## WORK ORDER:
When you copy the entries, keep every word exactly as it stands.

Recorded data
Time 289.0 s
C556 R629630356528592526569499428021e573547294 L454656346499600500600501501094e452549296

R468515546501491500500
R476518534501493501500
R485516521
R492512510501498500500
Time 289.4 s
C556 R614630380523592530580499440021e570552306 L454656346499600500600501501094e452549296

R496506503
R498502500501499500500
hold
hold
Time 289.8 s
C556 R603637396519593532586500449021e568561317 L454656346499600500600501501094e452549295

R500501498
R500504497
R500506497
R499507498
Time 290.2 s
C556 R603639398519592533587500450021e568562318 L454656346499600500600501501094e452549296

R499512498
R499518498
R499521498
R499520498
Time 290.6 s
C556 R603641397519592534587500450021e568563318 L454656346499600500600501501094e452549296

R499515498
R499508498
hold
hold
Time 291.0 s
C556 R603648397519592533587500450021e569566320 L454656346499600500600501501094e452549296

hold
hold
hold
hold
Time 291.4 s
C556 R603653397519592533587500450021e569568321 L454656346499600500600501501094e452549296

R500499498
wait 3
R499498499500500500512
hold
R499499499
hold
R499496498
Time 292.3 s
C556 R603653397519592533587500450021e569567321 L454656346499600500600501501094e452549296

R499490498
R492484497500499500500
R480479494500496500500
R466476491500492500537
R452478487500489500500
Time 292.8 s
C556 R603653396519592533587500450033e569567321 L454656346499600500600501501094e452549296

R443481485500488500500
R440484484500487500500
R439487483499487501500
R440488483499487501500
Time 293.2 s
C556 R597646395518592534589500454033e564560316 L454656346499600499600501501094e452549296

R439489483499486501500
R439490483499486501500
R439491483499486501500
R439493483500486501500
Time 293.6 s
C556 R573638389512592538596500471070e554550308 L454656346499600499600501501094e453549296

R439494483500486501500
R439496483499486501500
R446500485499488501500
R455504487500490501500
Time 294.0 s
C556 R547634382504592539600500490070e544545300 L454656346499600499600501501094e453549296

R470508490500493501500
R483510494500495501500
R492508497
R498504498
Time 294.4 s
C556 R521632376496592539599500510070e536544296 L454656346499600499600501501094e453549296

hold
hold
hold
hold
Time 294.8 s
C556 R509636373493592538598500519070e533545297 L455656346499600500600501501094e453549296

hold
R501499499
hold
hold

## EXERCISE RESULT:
Time 289.0 s
C556 R629630356528592526569499428021e573547294 L454656346499600500600501501094e452549296

R468515546501491500500
R476518534501493501500
R485516521
R492512510501498500500
Time 289.4 s
C556 R614630380523592530580499440021e570552306 L454656346499600500600501501094e452549296

R496506503
R498502500501499500500
hold
hold
Time 289.8 s
C556 R603637396519593532586500449021e568561317 L454656346499600500600501501094e452549295

R500501498
R500504497
R500506497
R499507498
Time 290.2 s
C556 R603639398519592533587500450021e568562318 L454656346499600500600501501094e452549296

R499512498
R499518498
R499521498
R499520498
Time 290.6 s
C556 R603641397519592534587500450021e568563318 L454656346499600500600501501094e452549296

R499515498
R499508498
hold
hold
Time 291.0 s
C556 R603648397519592533587500450021e569566320 L454656346499600500600501501094e452549296

hold
hold
hold
hold
Time 291.4 s
C556 R603653397519592533587500450021e569568321 L454656346499600500600501501094e452549296

R500499498
wait 3
R499498499500500500512
hold
R499499499
hold
R499496498
Time 292.3 s
C556 R603653397519592533587500450021e569567321 L454656346499600500600501501094e452549296

R499490498
R492484497500499500500
R480479494500496500500
R466476491500492500537
R452478487500489500500
Time 292.8 s
C556 R603653396519592533587500450033e569567321 L454656346499600500600501501094e452549296

R443481485500488500500
R440484484500487500500
R439487483499487501500
R440488483499487501500
Time 293.2 s
C556 R597646395518592534589500454033e564560316 L454656346499600499600501501094e452549296

R439489483499486501500
R439490483499486501500
R439491483499486501500
R439493483500486501500
Time 293.6 s
C556 R573638389512592538596500471070e554550308 L454656346499600499600501501094e453549296

R439494483500486501500
R439496483499486501500
R446500485499488501500
R455504487500490501500
Time 294.0 s
C556 R547634382504592539600500490070e544545300 L454656346499600499600501501094e453549296

R470508490500493501500
R483510494500495501500
R492508497
R498504498
Time 294.4 s
C556 R521632376496592539599500510070e536544296 L454656346499600499600501501094e453549296

hold
hold
hold
hold
Time 294.8 s
C556 R509636373493592538598500519070e533545297 L455656346499600500600501501094e453549296

hold
R501499499
hold
hold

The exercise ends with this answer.